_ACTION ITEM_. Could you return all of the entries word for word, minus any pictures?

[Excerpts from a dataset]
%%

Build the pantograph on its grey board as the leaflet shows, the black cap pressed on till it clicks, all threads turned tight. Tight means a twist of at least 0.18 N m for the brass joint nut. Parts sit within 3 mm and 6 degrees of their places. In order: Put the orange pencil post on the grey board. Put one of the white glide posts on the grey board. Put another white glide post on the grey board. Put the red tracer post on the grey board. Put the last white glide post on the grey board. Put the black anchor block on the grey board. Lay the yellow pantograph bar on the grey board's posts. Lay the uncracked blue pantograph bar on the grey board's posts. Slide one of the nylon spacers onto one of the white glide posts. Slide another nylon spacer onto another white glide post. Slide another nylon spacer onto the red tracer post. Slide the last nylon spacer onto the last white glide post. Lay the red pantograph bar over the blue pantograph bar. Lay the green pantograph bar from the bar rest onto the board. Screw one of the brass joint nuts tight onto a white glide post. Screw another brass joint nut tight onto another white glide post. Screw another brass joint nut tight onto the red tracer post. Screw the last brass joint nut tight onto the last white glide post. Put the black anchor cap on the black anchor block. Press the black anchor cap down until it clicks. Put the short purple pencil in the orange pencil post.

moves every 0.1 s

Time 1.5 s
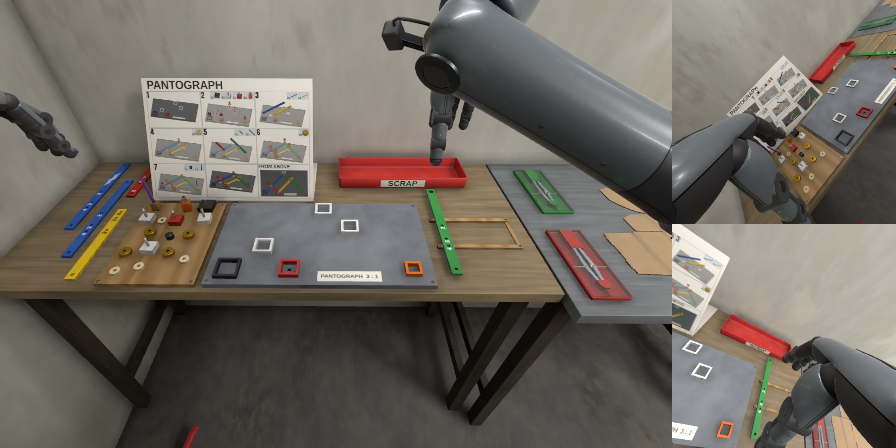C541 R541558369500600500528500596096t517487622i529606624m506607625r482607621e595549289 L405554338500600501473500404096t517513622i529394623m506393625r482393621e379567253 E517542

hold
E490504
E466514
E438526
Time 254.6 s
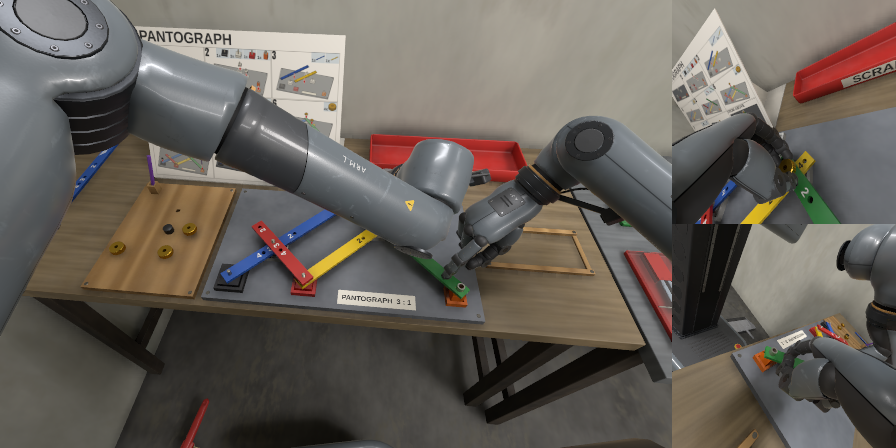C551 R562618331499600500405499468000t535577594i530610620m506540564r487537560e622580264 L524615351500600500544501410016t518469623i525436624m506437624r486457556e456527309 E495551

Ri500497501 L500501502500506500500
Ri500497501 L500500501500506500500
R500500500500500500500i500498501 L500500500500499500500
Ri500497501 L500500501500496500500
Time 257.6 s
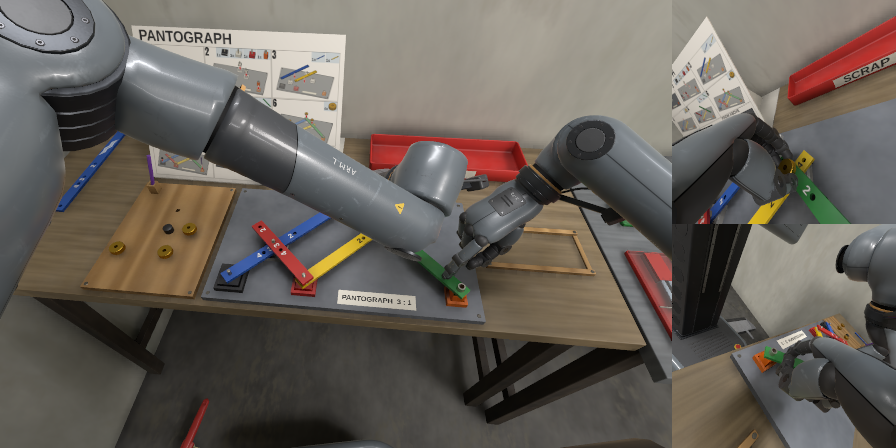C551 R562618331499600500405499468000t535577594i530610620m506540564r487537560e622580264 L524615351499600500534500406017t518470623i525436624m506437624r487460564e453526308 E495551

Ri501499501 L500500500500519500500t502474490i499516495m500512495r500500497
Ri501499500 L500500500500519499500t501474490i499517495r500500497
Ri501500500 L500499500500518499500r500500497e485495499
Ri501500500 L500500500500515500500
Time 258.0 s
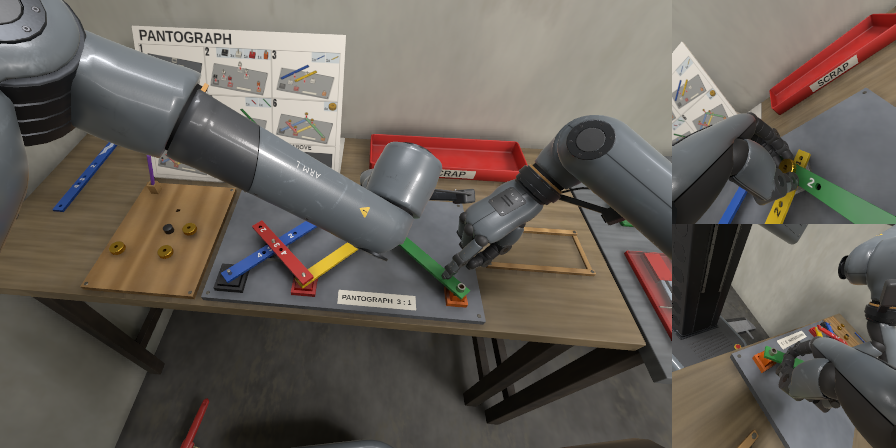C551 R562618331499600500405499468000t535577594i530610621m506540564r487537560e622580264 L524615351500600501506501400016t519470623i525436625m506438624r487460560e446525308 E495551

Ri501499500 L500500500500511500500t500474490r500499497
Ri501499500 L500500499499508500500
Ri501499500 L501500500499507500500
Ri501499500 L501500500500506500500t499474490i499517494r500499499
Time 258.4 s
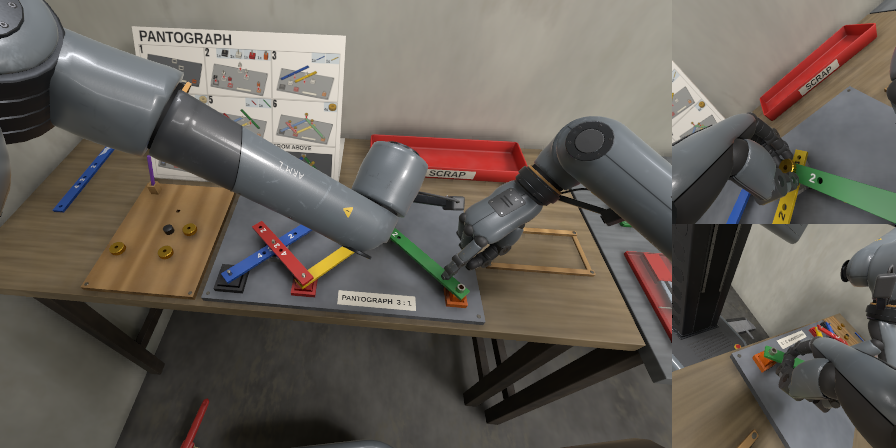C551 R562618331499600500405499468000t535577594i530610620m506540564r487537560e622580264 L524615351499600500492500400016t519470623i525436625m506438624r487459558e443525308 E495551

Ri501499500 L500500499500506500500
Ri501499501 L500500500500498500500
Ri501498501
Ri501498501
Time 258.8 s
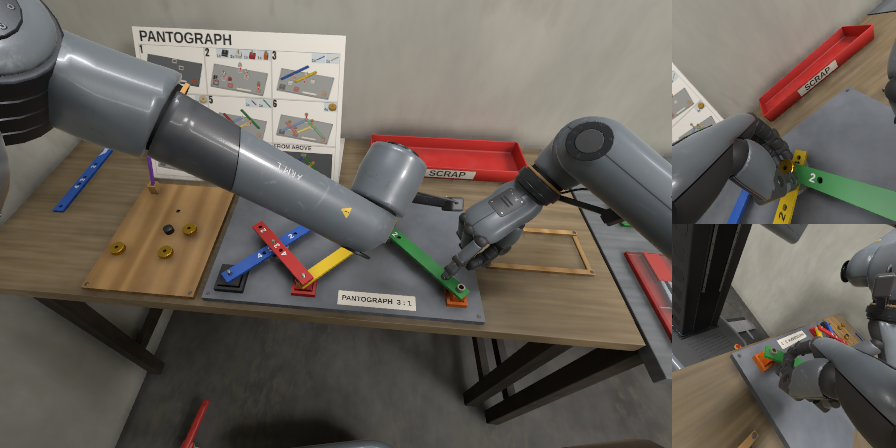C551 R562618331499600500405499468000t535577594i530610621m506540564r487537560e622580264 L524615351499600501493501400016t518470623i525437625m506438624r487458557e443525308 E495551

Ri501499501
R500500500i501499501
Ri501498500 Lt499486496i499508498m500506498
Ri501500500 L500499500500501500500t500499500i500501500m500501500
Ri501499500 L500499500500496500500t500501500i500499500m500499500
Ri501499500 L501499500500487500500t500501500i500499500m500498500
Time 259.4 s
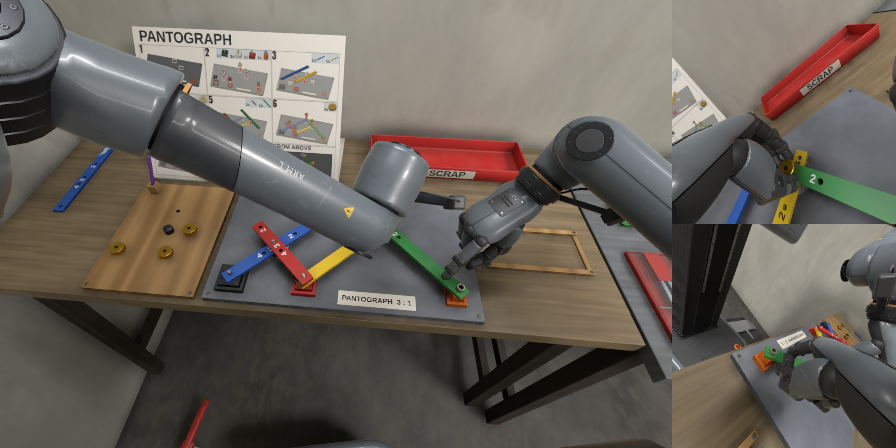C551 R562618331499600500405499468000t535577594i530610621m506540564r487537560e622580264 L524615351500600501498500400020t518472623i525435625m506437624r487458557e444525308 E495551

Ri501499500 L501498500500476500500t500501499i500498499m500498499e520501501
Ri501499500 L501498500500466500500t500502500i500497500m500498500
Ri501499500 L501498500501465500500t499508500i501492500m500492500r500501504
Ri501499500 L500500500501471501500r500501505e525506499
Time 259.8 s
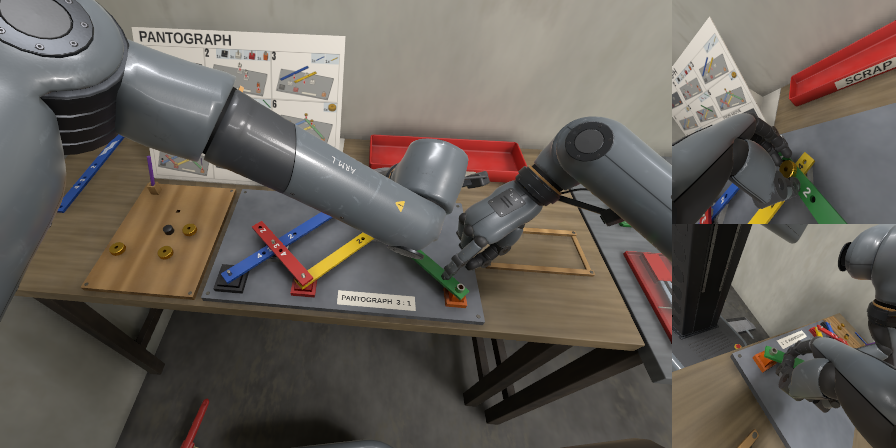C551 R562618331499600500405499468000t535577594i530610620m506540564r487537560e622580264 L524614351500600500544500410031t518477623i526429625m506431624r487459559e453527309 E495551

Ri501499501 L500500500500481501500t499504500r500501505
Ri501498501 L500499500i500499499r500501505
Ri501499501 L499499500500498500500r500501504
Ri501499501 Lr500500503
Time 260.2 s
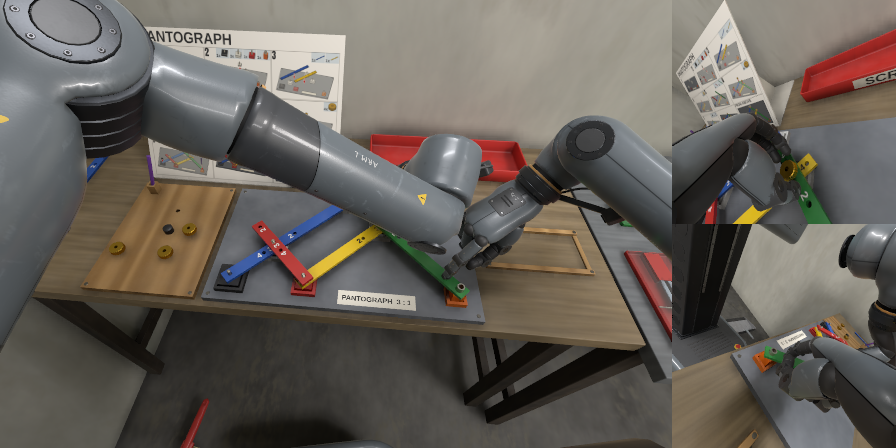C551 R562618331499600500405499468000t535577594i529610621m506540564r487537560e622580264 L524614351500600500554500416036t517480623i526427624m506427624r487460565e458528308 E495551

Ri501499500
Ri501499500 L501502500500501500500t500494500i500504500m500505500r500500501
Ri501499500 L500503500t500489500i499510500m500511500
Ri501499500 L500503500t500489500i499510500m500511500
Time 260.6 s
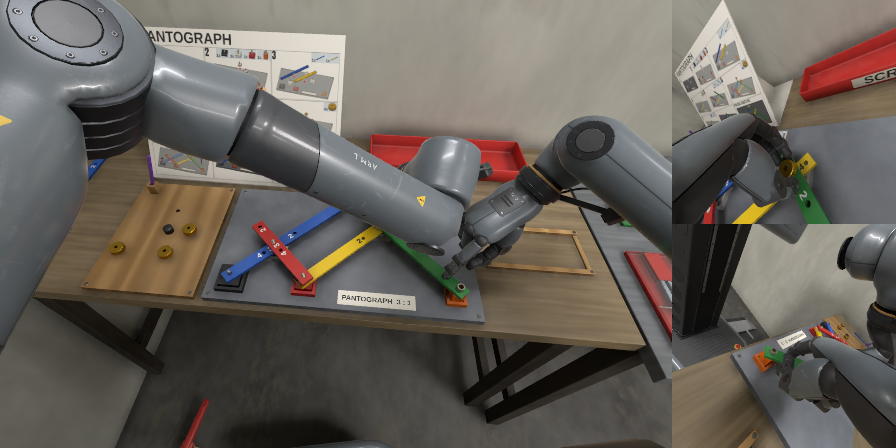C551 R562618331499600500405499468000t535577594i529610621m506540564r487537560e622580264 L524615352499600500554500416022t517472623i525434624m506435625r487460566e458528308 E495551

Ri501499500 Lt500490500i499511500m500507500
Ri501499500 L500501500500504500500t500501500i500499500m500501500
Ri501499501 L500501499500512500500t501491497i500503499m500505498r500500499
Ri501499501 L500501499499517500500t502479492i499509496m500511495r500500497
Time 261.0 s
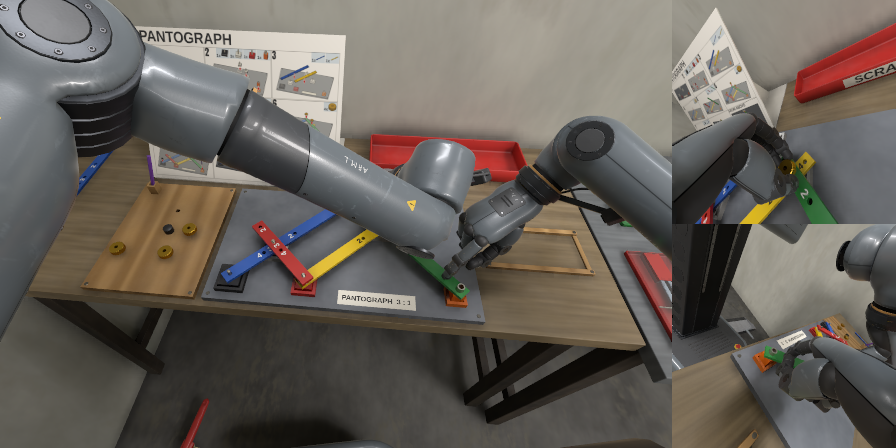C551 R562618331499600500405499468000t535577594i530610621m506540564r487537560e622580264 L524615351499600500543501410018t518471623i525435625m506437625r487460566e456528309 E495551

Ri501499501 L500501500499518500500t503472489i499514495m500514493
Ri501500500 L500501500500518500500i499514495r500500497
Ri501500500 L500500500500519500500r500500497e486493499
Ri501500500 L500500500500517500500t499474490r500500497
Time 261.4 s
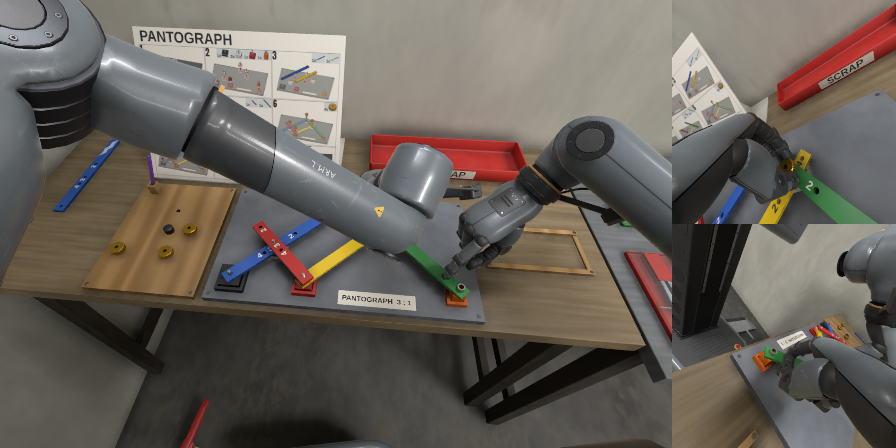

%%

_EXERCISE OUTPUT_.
Build the pantograph on its grey board as the leaflet shows, the black cap pressed on till it clicks, all threads turned tight. Tight means a twist of at least 0.18 N m for the brass joint nut. Parts sit within 3 mm and 6 degrees of their places. In order: Put the orange pencil post on the grey board. Put one of the white glide posts on the grey board. Put another white glide post on the grey board. Put the red tracer post on the grey board. Put the last white glide post on the grey board. Put the black anchor block on the grey board. Lay the yellow pantograph bar on the grey board's posts. Lay the uncracked blue pantograph bar on the grey board's posts. Slide one of the nylon spacers onto one of the white glide posts. Slide another nylon spacer onto another white glide post. Slide another nylon spacer onto the red tracer post. Slide the last nylon spacer onto the last white glide post. Lay the red pantograph bar over the blue pantograph bar. Lay the green pantograph bar from the bar rest onto the board. Screw one of the brass joint nuts tight onto a white glide post. Screw another brass joint nut tight onto another white glide post. Screw another brass joint nut tight onto the red tracer post. Screw the last brass joint nut tight onto the last white glide post. Put the black anchor cap on the black anchor block. Press the black anchor cap down until it clicks. Put the short purple pencil in the orange pencil post.

moves every 0.1 s

Time 1.5 s
C541 R541558369500600500528500596096t517487622i529606624m506607625r482607621e595549289 L405554338500600501473500404096t517513622i529394623m506393625r482393621e379567253 E517542

hold
E490504
E466514
E438526
Time 254.6 s
C551 R562618331499600500405499468000t535577594i530610620m506540564r487537560e622580264 L524615351500600500544501410016t518469623i525436624m506437624r486457556e456527309 E495551

Ri500497501 L500501502500506500500
Ri500497501 L500500501500506500500
R500500500500500500500i500498501 L500500500500499500500
Ri500497501 L500500501500496500500
Time 257.6 s
C551 R562618331499600500405499468000t535577594i530610620m506540564r487537560e622580264 L524615351499600500534500406017t518470623i525436624m506437624r487460564e453526308 E495551

Ri501499501 L500500500500519500500t502474490i499516495m500512495r500500497
Ri501499500 L500500500500519499500t501474490i499517495r500500497
Ri501500500 L500499500500518499500r500500497e485495499
Ri501500500 L500500500500515500500
Time 258.0 s
C551 R562618331499600500405499468000t535577594i530610621m506540564r487537560e622580264 L524615351500600501506501400016t519470623i525436625m506438624r487460560e446525308 E495551

Ri501499500 L500500500500511500500t500474490r500499497
Ri501499500 L500500499499508500500
Ri501499500 L501500500499507500500
Ri501499500 L501500500500506500500t499474490i499517494r500499499
Time 258.4 s
C551 R562618331499600500405499468000t535577594i530610620m506540564r487537560e622580264 L524615351499600500492500400016t519470623i525436625m506438624r487459558e443525308 E495551

Ri501499500 L500500499500506500500
Ri501499501 L500500500500498500500
Ri501498501
Ri501498501
Time 258.8 s
C551 R562618331499600500405499468000t535577594i530610621m506540564r487537560e622580264 L524615351499600501493501400016t518470623i525437625m506438624r487458557e443525308 E495551

Ri501499501
R500500500i501499501
Ri501498500 Lt499486496i499508498m500506498
Ri501500500 L500499500500501500500t500499500i500501500m500501500
Ri501499500 L500499500500496500500t500501500i500499500m500499500
Ri501499500 L501499500500487500500t500501500i500499500m500498500
Time 259.4 s
C551 R562618331499600500405499468000t535577594i530610621m506540564r487537560e622580264 L524615351500600501498500400020t518472623i525435625m506437624r487458557e444525308 E495551

Ri501499500 L501498500500476500500t500501499i500498499m500498499e520501501
Ri501499500 L501498500500466500500t500502500i500497500m500498500
Ri501499500 L501498500501465500500t499508500i501492500m500492500r500501504
Ri501499500 L500500500501471501500r500501505e525506499
Time 259.8 s
C551 R562618331499600500405499468000t535577594i530610620m506540564r487537560e622580264 L524614351500600500544500410031t518477623i526429625m506431624r487459559e453527309 E495551

Ri501499501 L500500500500481501500t499504500r500501505
Ri501498501 L500499500i500499499r500501505
Ri501499501 L499499500500498500500r500501504
Ri501499501 Lr500500503
Time 260.2 s
C551 R562618331499600500405499468000t535577594i529610621m506540564r487537560e622580264 L524614351500600500554500416036t517480623i526427624m506427624r487460565e458528308 E495551

Ri501499500
Ri501499500 L501502500500501500500t500494500i500504500m500505500r500500501
Ri501499500 L500503500t500489500i499510500m500511500
Ri501499500 L500503500t500489500i499510500m500511500
Time 260.6 s
C551 R562618331499600500405499468000t535577594i529610621m506540564r487537560e622580264 L524615352499600500554500416022t517472623i525434624m506435625r487460566e458528308 E495551

Ri501499500 Lt500490500i499511500m500507500
Ri501499500 L500501500500504500500t500501500i500499500m500501500
Ri501499501 L500501499500512500500t501491497i500503499m500505498r500500499
Ri501499501 L500501499499517500500t502479492i499509496m500511495r500500497
Time 261.0 s
C551 R562618331499600500405499468000t535577594i530610621m506540564r487537560e622580264 L524615351499600500543501410018t518471623i525435625m506437625r487460566e456528309 E495551

Ri501499501 L500501500499518500500t503472489i499514495m500514493
Ri501500500 L500501500500518500500i499514495r500500497
Ri501500500 L500500500500519500500r500500497e486493499
Ri501500500 L500500500500517500500t499474490r500500497
Time 261.4 s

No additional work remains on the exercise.